BOOK EIGHT
Whether brute animals know friendship or enmity.
How the types of animal vary," etc. In this eighth book the Philosopher makes a determination regarding friendship or enmity among animals. This is why it is asked whether friendship and enmity are present in brute beasts.
1. It seems not. Those passions that surpass the sensible powers and operations are only present in those animals possessing a power that rises above sensation. But friendship and enmity surpass the sensible operations, and they are therefore not present in beasts.
2. Besides, friendship and enmity are not present in those whose operations are directed toward a single thing, because these exist with respect to multiple things.[1] But the operations of brute beasts are directed toward a single thing, because they lack reason, which is capable of opposites; for this reason, etc.
The Philosopher says the opposite.
It should be said that friendship and enmity are found in brute animals. The reason for this is that friendship consists in the perception of what is agreeable and enmity in the perception of what is harmful. But these are found in brute animals, and therefore, etc. For birds perceive that a seed is agreeable to them, and a sheep or lamb perceives that a wolf is harmful to it but that a human or a shepherd is a friend.
1. On to the arguments. To the first argument one should respond that the sensitive power is doubleinternal and external. Sight, hearing, and the like are external; common sense and the imaginative, estimative, and recollective senses are internal. Thus, although friendship and enmity are not perceived by means of the external senses, nevertheless they are perceived by means of the estimative sense, because the estimative sense is properly perceptive of intentions undivided [from the percept], which do not fall under the purview of sense or which do not move sense per se.
2. To the second argument one must respond that although the power of brute beasts does not relate to contraries as contraries, as does reason or the will, nevertheless the power of brute animals does relate to diverse options: to one through choosing something, to another through avoidance of it.
Whether friendship and enmity are present in all brute animals.
Next one asks whether these are present in all brute animals.

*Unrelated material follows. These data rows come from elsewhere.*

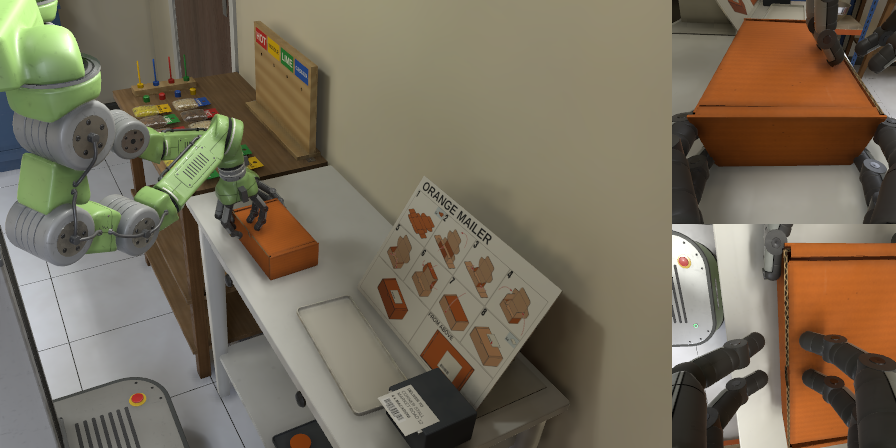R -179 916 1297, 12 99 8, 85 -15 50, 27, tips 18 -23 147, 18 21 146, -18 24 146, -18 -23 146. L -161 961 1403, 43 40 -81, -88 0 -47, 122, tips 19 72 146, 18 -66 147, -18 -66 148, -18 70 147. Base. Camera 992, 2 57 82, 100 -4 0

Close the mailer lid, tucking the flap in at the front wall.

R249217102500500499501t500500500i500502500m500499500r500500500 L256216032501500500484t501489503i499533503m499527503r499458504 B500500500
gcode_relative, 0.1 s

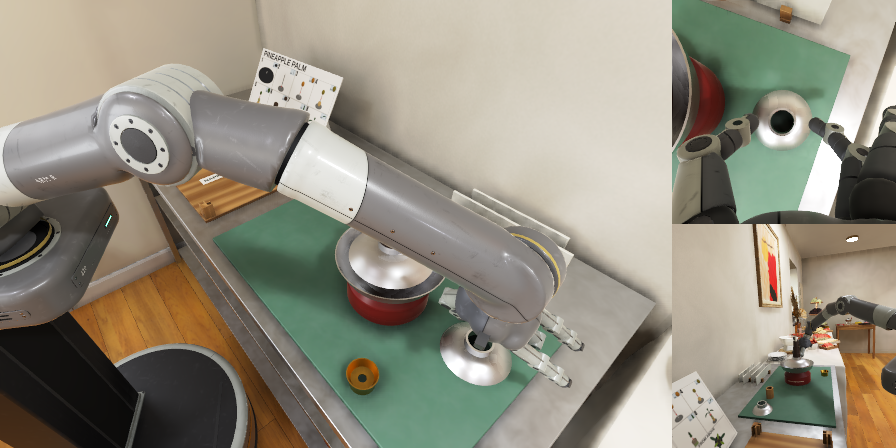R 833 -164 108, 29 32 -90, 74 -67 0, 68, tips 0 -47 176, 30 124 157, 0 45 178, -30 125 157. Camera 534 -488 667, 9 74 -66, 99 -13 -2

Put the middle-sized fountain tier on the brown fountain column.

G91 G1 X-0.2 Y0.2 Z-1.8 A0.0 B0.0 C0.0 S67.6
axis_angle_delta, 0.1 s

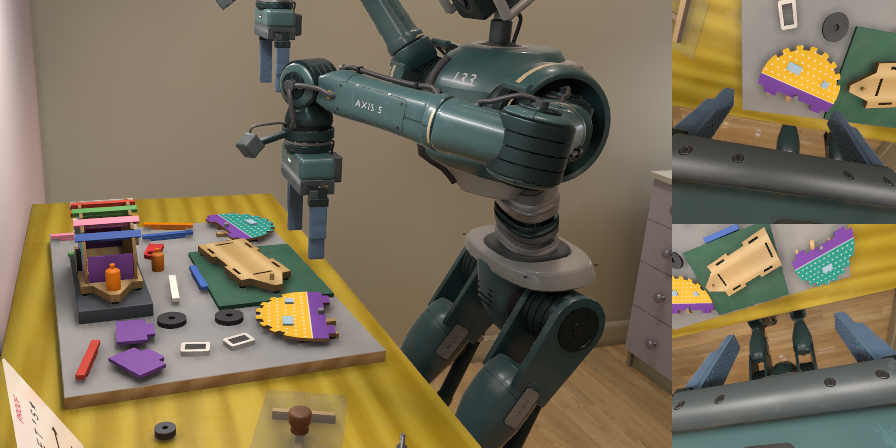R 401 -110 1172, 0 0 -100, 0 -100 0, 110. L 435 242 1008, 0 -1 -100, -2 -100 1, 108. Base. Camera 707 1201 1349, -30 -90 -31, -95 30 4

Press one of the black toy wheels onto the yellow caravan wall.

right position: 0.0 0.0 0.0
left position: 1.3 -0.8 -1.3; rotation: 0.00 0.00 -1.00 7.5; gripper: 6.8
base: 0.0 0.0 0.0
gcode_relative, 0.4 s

1. It seems not. Friendship and enmity are not found among those in which the estimative sense is absent. But many brute beasts lack the estimative sense. For the first book of the Metaphysics says that the life of animals is ruled by sensation alone and a human's life is ruled by art and reason. Therefore, etc.
2. Besides, those possessing friendship and enmity perceive objects from a distance. But many animals, such as the immobile ones, lack sight, hearing, and smell; therefore, etc.

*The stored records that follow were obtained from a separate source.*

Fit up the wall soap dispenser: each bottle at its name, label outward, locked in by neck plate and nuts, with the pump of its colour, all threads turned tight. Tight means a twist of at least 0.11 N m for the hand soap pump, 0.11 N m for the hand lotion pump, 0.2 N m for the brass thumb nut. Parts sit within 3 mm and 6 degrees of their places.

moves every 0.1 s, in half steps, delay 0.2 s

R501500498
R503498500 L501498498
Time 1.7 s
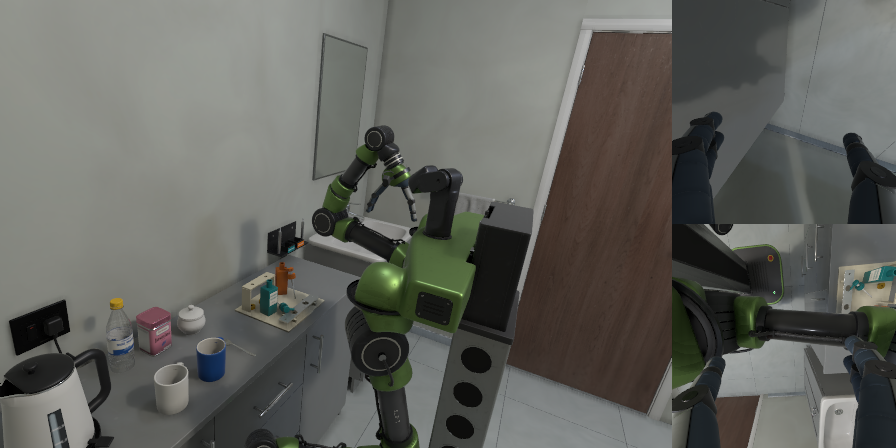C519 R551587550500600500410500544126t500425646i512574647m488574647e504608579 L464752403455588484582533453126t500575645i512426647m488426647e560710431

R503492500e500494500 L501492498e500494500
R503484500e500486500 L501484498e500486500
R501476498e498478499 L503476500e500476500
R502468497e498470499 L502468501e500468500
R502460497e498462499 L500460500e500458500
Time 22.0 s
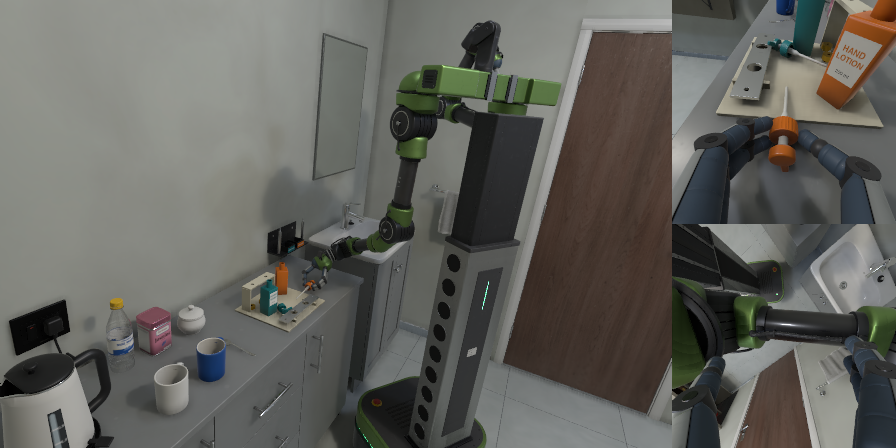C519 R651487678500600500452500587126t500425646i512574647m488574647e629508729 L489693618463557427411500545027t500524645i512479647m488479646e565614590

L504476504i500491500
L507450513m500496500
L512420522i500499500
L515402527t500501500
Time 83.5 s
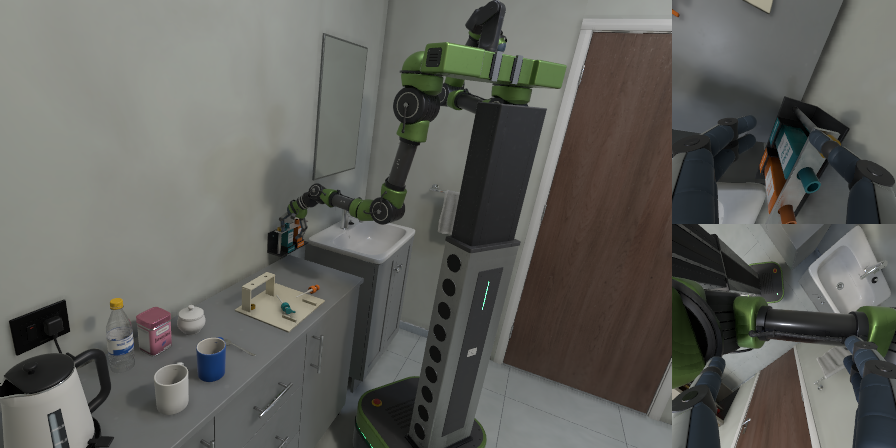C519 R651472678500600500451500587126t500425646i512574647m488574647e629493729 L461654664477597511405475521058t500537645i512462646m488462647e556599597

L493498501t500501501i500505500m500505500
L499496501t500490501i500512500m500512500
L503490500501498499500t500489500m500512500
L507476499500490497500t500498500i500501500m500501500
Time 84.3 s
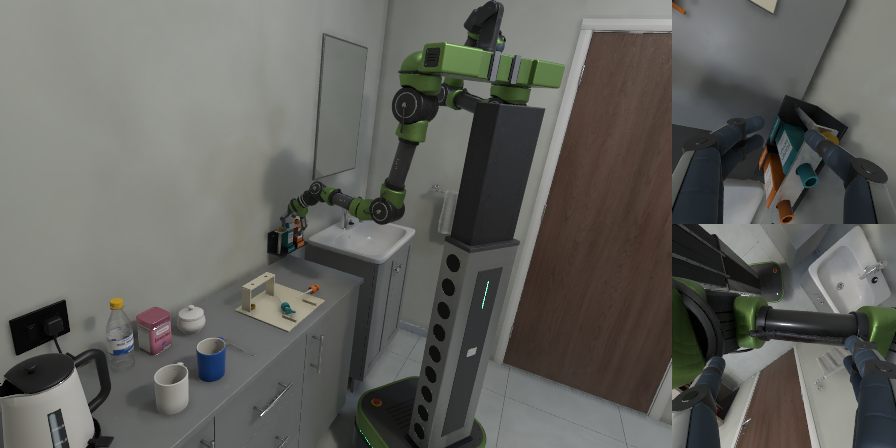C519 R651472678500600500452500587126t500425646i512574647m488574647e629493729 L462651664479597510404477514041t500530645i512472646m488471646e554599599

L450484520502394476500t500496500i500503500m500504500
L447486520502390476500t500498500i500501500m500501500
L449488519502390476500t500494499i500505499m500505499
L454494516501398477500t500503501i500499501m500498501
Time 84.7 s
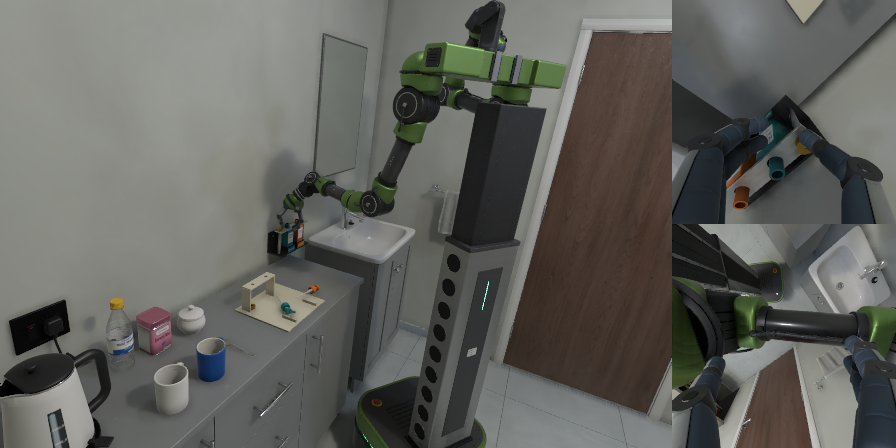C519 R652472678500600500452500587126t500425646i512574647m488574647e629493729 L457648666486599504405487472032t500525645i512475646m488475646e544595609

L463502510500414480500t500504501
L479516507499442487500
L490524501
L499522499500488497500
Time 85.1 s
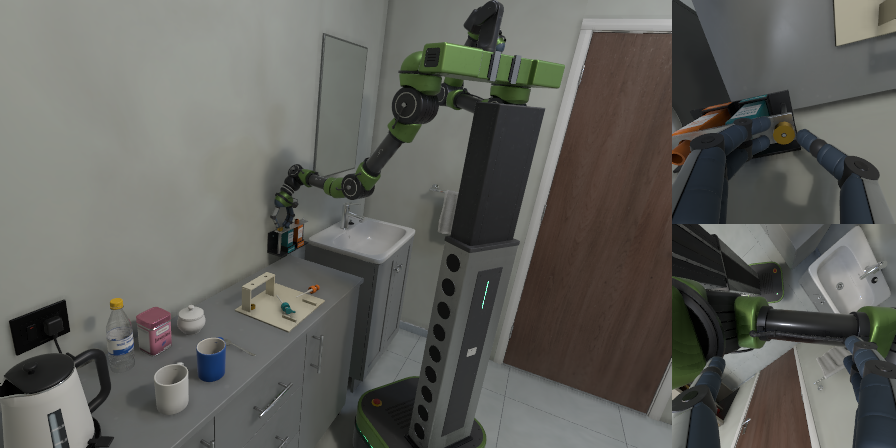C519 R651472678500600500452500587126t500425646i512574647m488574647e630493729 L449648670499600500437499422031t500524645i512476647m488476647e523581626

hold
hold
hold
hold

On the contrary: Every animal takes delight in that which is agreeable and is saddened by that which is harmful. But where there are grief, joy, and sadness there are also friendship and enmity. Therefore, etc.
It must be said that a certain natural agreement exists, and this is found among inanimate things, for example, between one fire and another, and one rock and another. Another agreement follows upon sensation, or is perceived through sense. Friendship consists in this type of agreement. Thus, even though one rock "agrees" with another, the rock does not, however, perceive that agreement. But there is no animal that does not perceive that which is agreeable to it and equally that which is harmful to it, because even immobile animals expand and flow out over agreeable things, but if they are touched by something harmful they contract, and thus, with natural instinct they are adjudging the former things as friendly and the latter things as hostile, etc.
- [1] The translation preferred reflects the ambiguity of the original Latin.